2 de fevereiro de 2011

das elegias





"quem - de toda a legião dos anjos - se eu gritasse me ouviria? e mesmo que um deles me tomasse inesperadamente em seu coração, aniquilar-me-ia sua existência demasiado forte. pois, que é o belo senão o grau do terrível que ainda somos capazes de suportar porque impassível desdenha destruir-nos? todo anjo é terrível."

(elegias de duíno, rainer maria rilke, tradução dora ferreira da silva)

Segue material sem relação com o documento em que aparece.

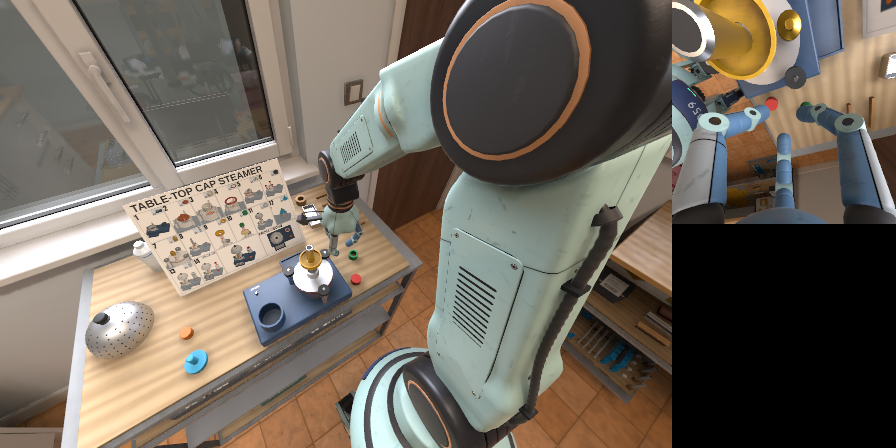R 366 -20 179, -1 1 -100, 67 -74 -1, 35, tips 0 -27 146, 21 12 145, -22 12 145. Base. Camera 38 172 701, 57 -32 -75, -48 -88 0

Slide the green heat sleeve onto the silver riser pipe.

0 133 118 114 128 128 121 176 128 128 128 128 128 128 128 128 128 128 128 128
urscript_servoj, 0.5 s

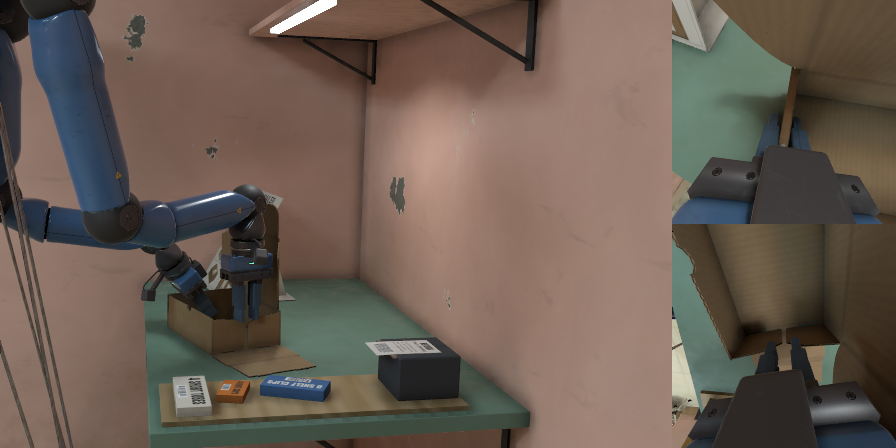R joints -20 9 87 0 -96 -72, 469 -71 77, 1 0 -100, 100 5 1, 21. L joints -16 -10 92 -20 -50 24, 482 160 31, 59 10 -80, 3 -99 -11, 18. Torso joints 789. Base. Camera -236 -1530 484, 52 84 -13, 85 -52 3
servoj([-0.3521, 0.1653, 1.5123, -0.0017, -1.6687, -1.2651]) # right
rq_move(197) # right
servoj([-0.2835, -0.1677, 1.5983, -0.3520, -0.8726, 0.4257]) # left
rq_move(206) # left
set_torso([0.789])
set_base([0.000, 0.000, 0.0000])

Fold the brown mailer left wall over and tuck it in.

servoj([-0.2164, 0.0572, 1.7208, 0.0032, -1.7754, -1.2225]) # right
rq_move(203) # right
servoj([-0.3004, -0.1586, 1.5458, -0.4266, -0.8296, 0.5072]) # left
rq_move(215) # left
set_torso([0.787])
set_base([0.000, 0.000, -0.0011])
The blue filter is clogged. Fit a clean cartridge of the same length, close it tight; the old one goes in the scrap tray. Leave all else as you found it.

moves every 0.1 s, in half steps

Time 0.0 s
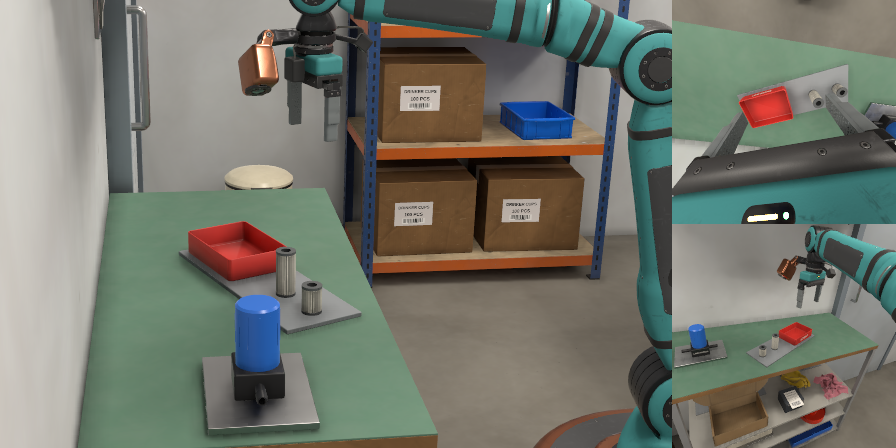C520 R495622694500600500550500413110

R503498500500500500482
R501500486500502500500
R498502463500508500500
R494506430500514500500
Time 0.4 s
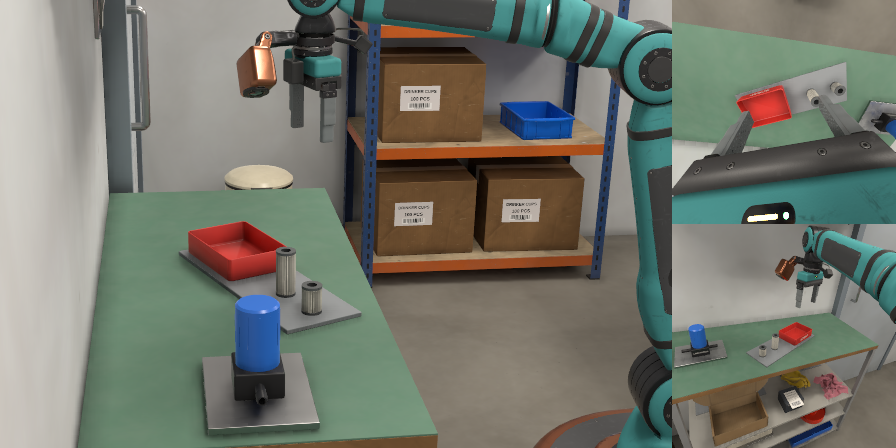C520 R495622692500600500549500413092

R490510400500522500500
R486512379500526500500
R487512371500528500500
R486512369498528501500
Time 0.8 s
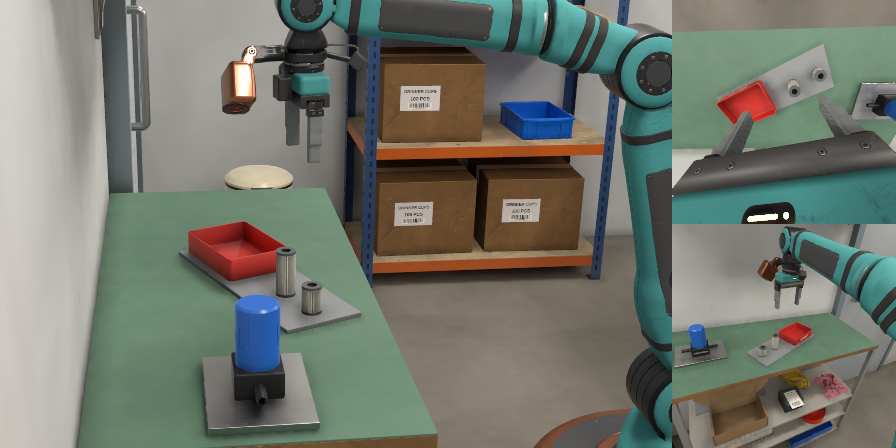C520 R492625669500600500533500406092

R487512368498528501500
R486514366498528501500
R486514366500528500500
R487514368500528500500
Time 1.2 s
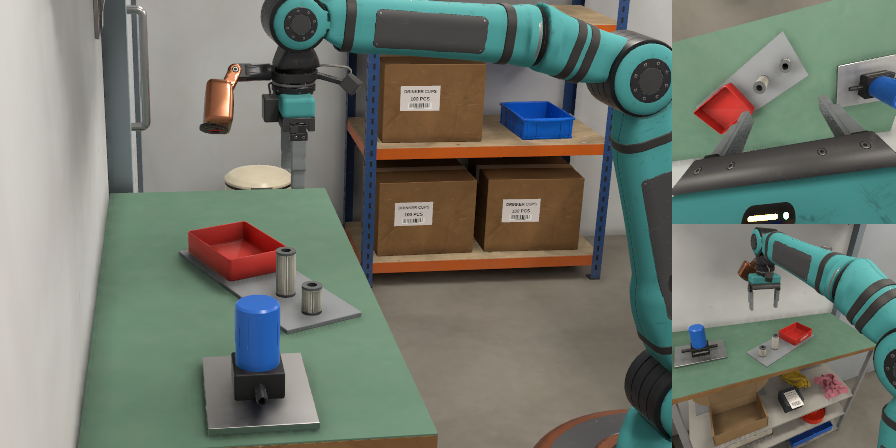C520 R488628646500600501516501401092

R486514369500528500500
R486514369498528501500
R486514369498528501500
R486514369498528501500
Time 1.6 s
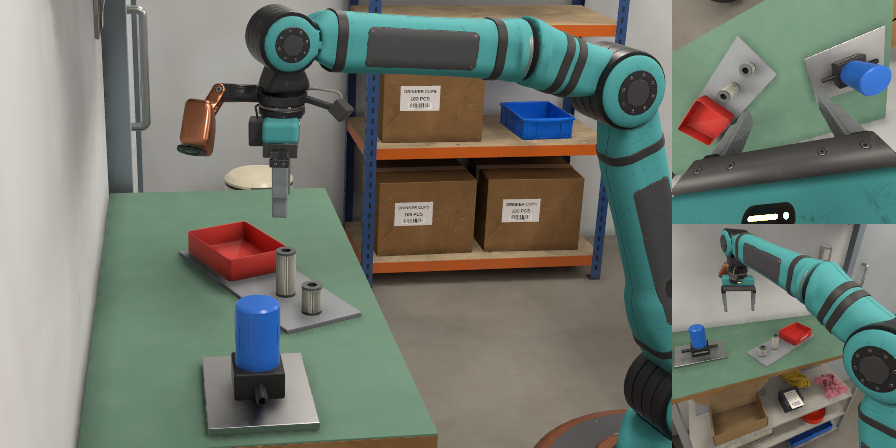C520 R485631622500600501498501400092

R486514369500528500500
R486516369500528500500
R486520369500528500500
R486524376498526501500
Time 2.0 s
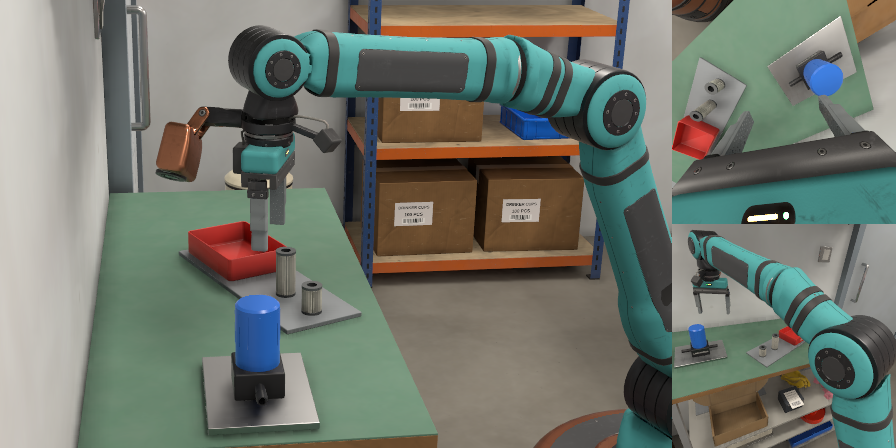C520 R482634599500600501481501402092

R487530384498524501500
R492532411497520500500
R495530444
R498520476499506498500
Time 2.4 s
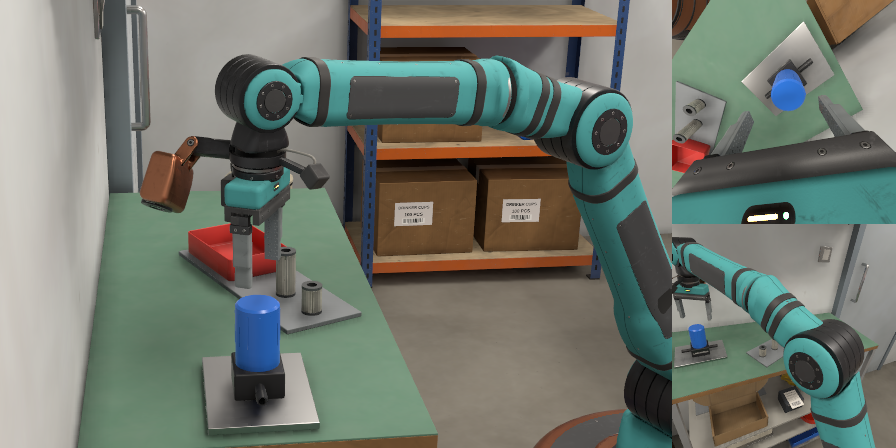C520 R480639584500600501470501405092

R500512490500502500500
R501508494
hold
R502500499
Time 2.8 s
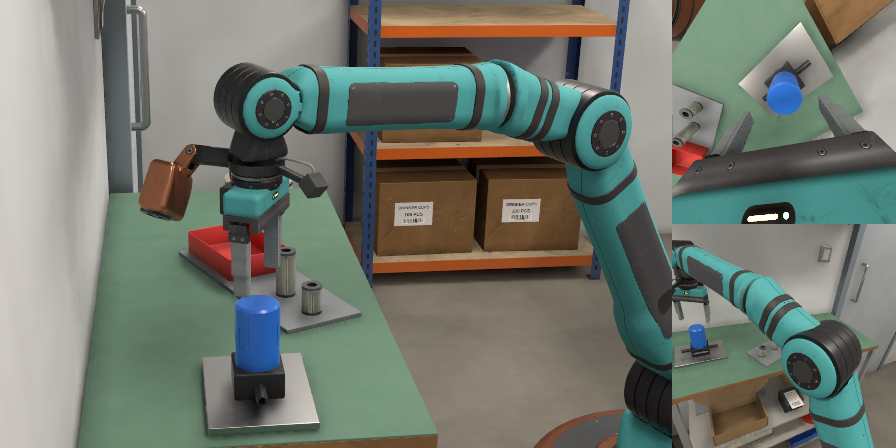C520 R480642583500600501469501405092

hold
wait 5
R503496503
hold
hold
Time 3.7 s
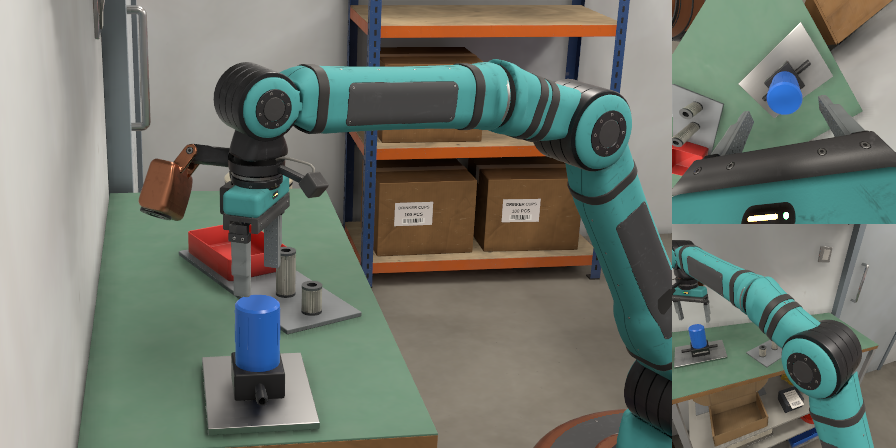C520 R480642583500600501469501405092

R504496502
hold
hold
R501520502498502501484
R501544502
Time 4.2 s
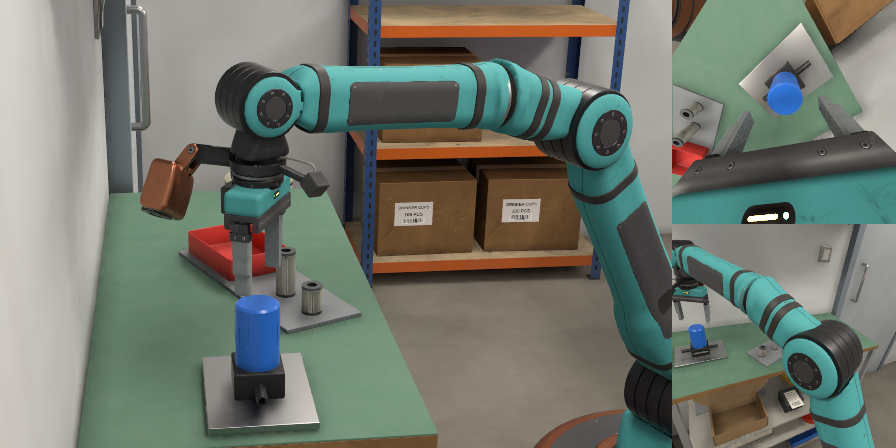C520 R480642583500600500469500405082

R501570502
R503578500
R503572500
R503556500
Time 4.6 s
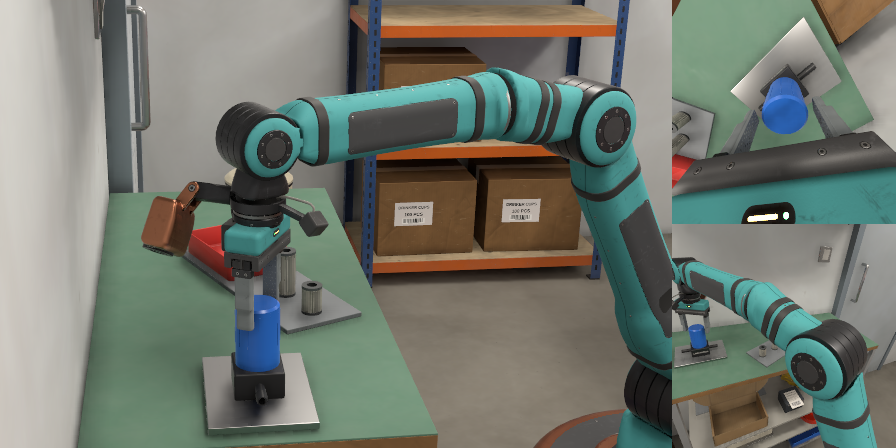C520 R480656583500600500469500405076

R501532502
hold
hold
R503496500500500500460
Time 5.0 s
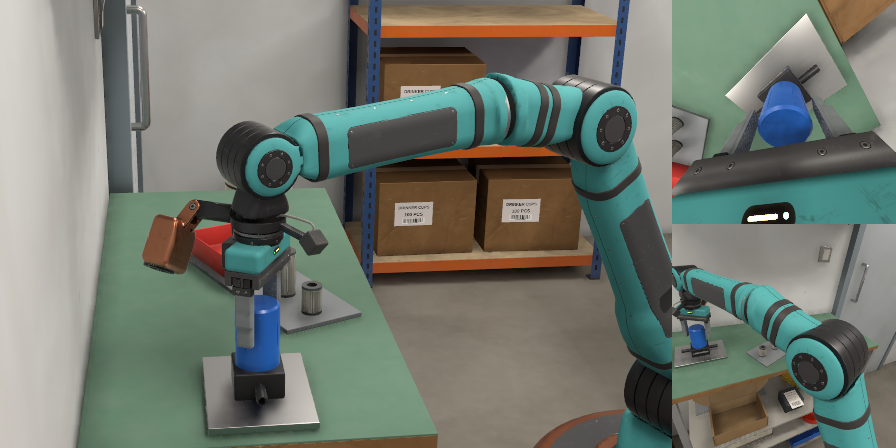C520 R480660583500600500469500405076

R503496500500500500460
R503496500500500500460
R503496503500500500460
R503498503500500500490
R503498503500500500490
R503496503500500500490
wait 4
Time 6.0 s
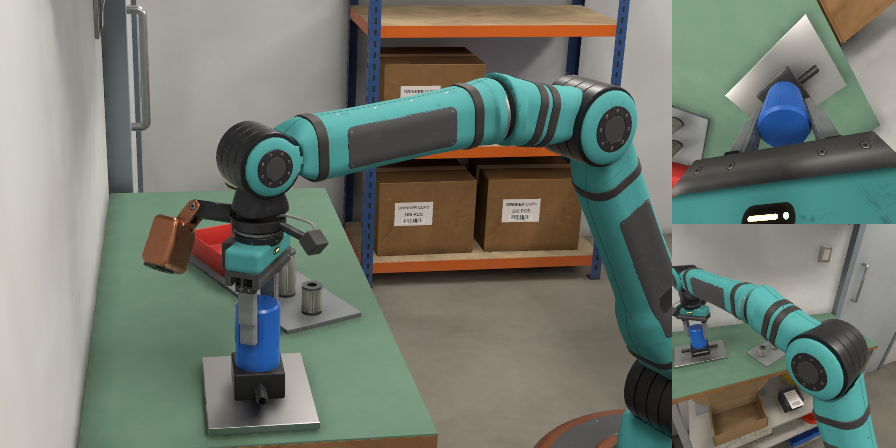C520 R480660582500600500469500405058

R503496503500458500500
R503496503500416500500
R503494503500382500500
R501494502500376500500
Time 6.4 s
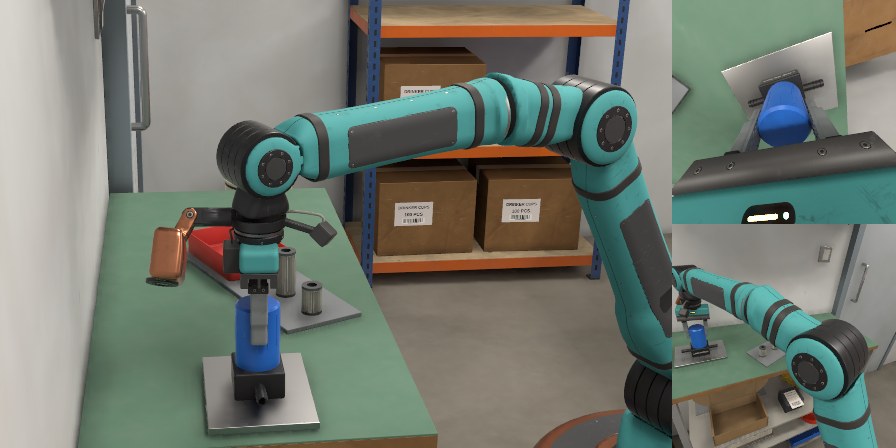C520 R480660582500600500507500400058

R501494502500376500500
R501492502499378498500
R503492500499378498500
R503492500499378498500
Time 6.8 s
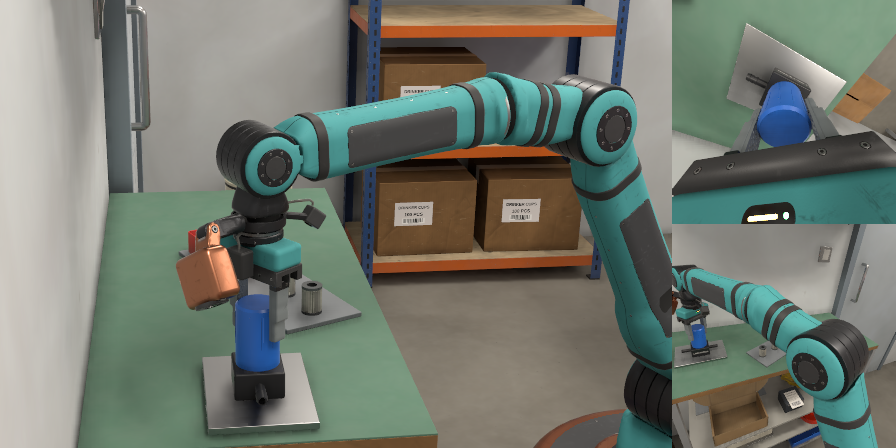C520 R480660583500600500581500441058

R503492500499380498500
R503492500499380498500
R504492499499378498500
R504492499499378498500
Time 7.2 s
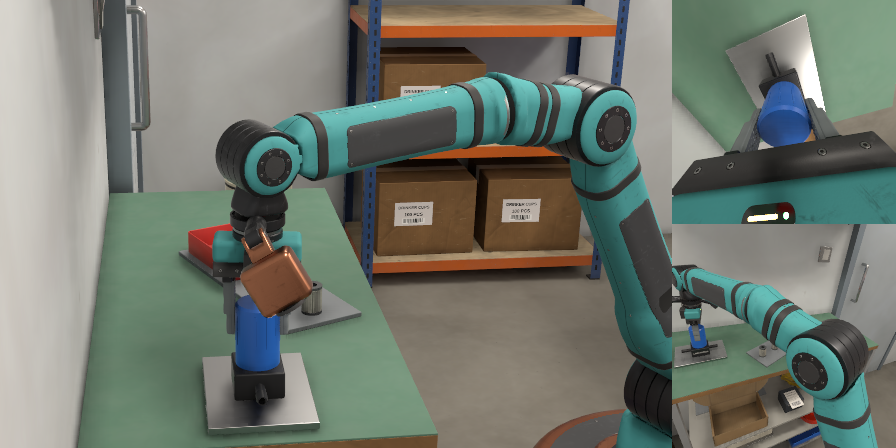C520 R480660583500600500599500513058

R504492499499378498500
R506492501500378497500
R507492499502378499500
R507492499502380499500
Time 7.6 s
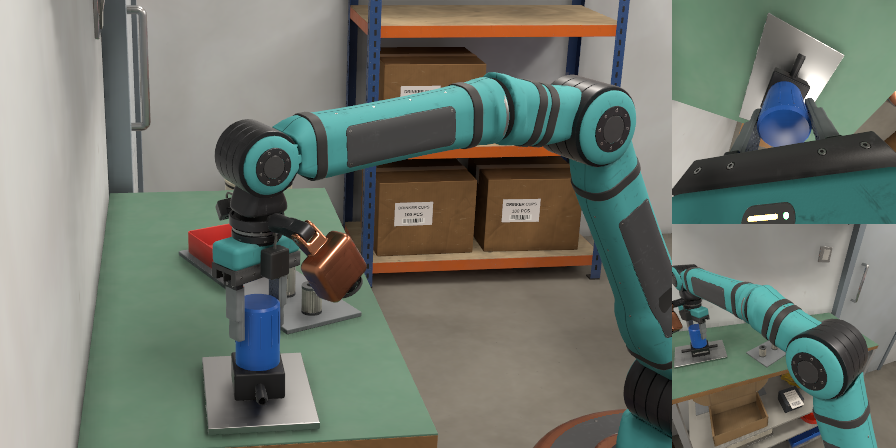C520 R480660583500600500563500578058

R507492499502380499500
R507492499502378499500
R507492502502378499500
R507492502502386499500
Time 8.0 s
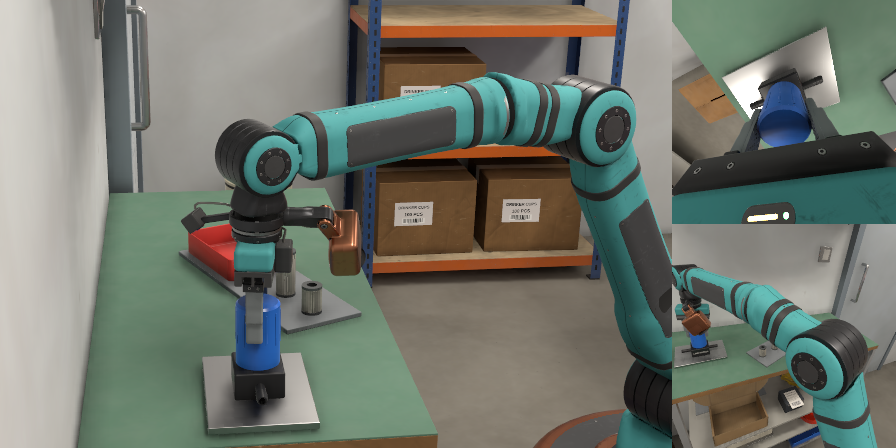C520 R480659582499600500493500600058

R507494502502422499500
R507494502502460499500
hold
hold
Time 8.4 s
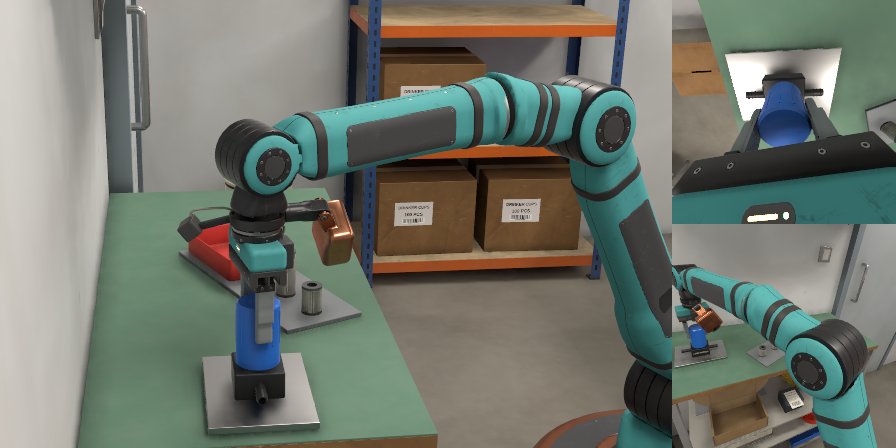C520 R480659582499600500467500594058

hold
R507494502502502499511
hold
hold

elegia 1 de rilke, em um poema contado, de carlito azevedo:

"e aí ele perguntou quem é que o ouviria - mesmo se ele gritasse - lá no meio dos anjos? e depois fez uma cara assim de quem parecia até achar melhor que eles não o ouvissem, porque imagina, ele me disse, se um dos anjos o abraçasse e apertasse tipo assim contra o coração dele? ah, ele acha que cairia mortinho da silva na hora porque a existência do outro seria de uma força brutal em relação a ele. ele acha que os anjos podem até ser belos mas que o belo é só, olha só o que ele disse, ele disse que o belo é só o começozinho do terrível, um terrível tão terrível que nós mal poderíamos suportar, ele acha, ele disse. e ainda disse que o que nós admiramos de verdade são essas coisas que, mesmo sendo tão superiores a nós, nem se dão ao trabalho de nos destruir. aí eu achei que ele estava ficando meio doido, mas o certo é que ele estava falando aquelas coisas todas em uma espécie de transe e aí então, do nada, ele mandou uma que foi forte, cara, aquela foi forte... ele disse assim que todo anjo é terrível, e que por isso ele preferia mil vezes reprimir e engulir esse tal grito ou soluço que ele ia dar e que deveria ser ouvido lá no meio dos anjos. aí ele se virou pra mim e me perguntou com quem é que nós podíamos contar então, assim mesmo, ele me disse 'com quem é que a gente pode contar então?'. eu fiquei quieto, não é?, ia dizer o quê? ele falou que com os anjos não podemos contar, com os homens muito menos, e que os bichos eram muito perspicazes e matreiros e já tinham sacado que nós é que somos os estranhos na terra, eles querem mais, e com toda a razão, que a gente se dane. aí ele falou um negócio que eu confesso que me abalou, ele falou um negócio que, sem sacanagem nenhuma, eu achei bonito e verdadeiro pra caramba, ele disse que uma árvore numa encosta qualquer que a gente veja todo dia, ou um caminho que a gente sempre faça, tipo todo dia, entende?, ou seja, ele me falou que é a fidelidade de um costume qualquer, um costume que gostou da gente, e por isso ficou e não se foi, que é isso que os costumes fazem, não é?, chegam e ficam e não se vão, pois bem, ele falou que talvez o que nos ampare seja, veja só, um costume, você precisa conhecer esse cara, o nome dele é rainer."